Continuing the discussion, we expect that the control u_i should be considered as u_i = k_0 * x_i. That is, the optimal control should be obtained by the scalar product of the constant vector k_0 and the residual distance to the target x_i.

But our result says exactly the opposite! We found that u_i = k_i * x_0! That is, we found the sequence k_i, which depends only on the structure of the equation of the system, but not on its state. And control is obtained using the scalar product of a constant vector (the initial position of the system) and the sequence found ...

That is, if everything is fine, then we should have the equality k_0 * x_i = u_i = k_i * x_0. Let's draw an illustrative graph, taking for simplicity x_0 equal to k_0. On one axis of the graph, we postpone the coordinate of the machine, on the other the speed. Starting from one point k_0 = x_0 we get two different sequences of points k_i and x_i converging to zero coordinates.

Drawing is available here .

If roughly, then k_i * x_0 form a sequence of projections k_i onto the vector x_0. The same for k_0 * x_i, this is a sequence of projections x_i onto k_0. It is clearly seen on our graph that these projections coincide. Once again, this is not a proof, but only an illustration.

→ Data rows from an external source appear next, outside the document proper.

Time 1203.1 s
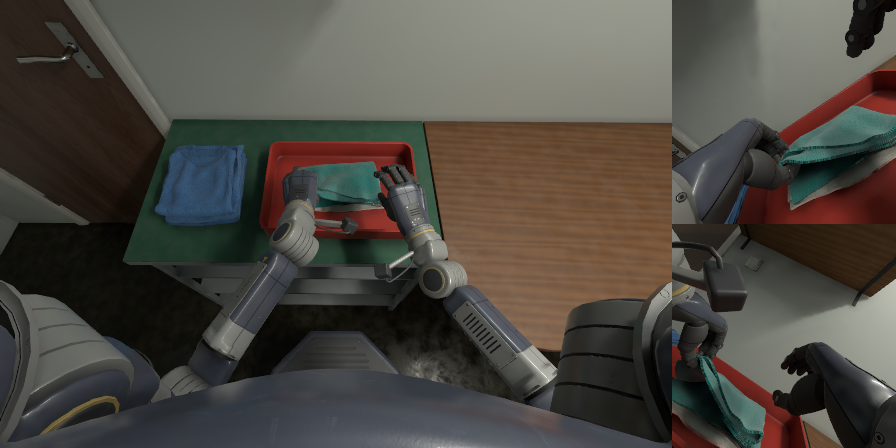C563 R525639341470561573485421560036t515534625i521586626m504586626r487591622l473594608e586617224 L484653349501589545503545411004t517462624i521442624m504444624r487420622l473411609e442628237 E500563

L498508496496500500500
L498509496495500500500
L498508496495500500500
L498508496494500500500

Thus, we have obtained a dynamical system of the form x_ {k + 1} = (A + BK) x_k. If the eigenvalues ​​of the matrix A + BK are less than unity in absolute value, then this system converges to the origin at any initial x_0. In other words, the solution of this differential equation is the (matrix) exponent.

In the insane asylum, where mathematics students could not stand the load, one of them runs with a knife and shouts: “I’ll differentiate everyone!” Patients scatter, except for another math student. When the first bursts into the chamber with a cry of "I will differentiate!", The second phlegmatically remarks: "I am in the X degree!" The first, waving a knife: "I will differentiate on a game!"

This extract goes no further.